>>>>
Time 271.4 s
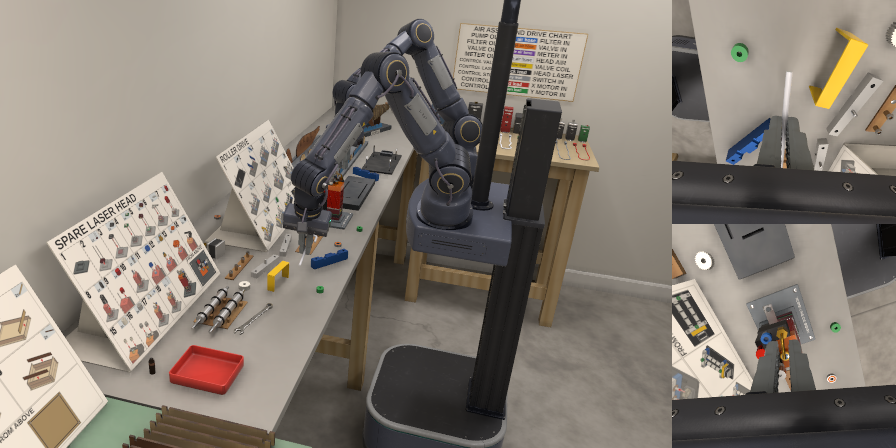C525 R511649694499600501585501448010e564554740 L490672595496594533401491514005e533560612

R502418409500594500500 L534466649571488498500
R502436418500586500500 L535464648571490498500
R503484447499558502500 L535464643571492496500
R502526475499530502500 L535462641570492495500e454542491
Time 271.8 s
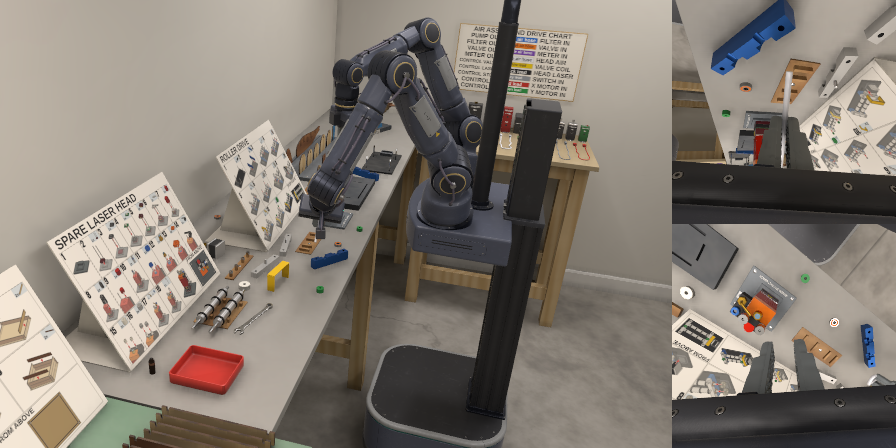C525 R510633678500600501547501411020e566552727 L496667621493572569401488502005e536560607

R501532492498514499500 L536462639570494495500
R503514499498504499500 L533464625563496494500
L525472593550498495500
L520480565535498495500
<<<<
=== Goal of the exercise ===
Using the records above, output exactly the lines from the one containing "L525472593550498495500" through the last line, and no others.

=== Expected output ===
L525472593550498495500
L520480565535498495500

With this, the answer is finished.